Он очень устал. Мы откланялись. «Изменить свою схему жизни, - сказал Шлепянов, когда мы шли по Маросейке, - невероятно трудно. Еще труднее, чем в зрелом возрасте полностью перейти со своего языка на другой. В этом - огромный риск. Человек, меняющий схему, скажем, в середине своей жизни, может неожиданно оказаться в конце чужой или даже снова в начале своей собственной. Неудивительно, что Вадим Сергеевич предпочел продолжение - и завершение - своей схемы крайней опасности ее смены. А уже самое бессмысленное - это уехать в другой мир, продолжая жить в своем. Так вот именно и живут безнадежные души в чистилище, по Сведенборгу. Не забывайте, однако, что им-то, Вадиму Сергеевичу и Михаилу Ивановичу, в 1918-м было чуть больше тридцати, а вам уже тридцать семь, и ни о каких опасных изменениях схемы вашей жизни пока что и мысли не было». Я, разумеется, стал возражать, что какая уж там опасность, когда оставаться было опасно, а не уезжать. Ведь все эти, из его компании, кого «взяли» или «брали», - это от них-то ни следа, ни пылинки не осталось, а уехавшие выжили все-таки в основном.

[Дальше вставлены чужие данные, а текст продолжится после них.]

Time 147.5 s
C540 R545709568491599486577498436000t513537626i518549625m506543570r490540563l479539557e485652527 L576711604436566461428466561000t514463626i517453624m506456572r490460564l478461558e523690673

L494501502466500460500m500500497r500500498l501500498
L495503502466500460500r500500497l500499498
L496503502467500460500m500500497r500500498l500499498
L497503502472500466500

И не мог Вадим Сергеевич не знать, что он всегда, день и ночь, на очереди туда же. Но сам я чувствовал, что довод этот банален и упускает из виду что-то очень важное.
«Это две очень разные опасности - опасность сменить схему и опасность смерти, - подумав, ответил Шлепянов. - Я предполагаю - и только на основании того, о чем мы с вами сейчас узнали, - что Вадим Сергеевич не считал себя ни жертвой, ни даже объектом совершавшегося в те дни и года. Напротив, он должен был бы себя считать хотя и не явным, но субъектом, более того - действователем, агентом в событиях того времени.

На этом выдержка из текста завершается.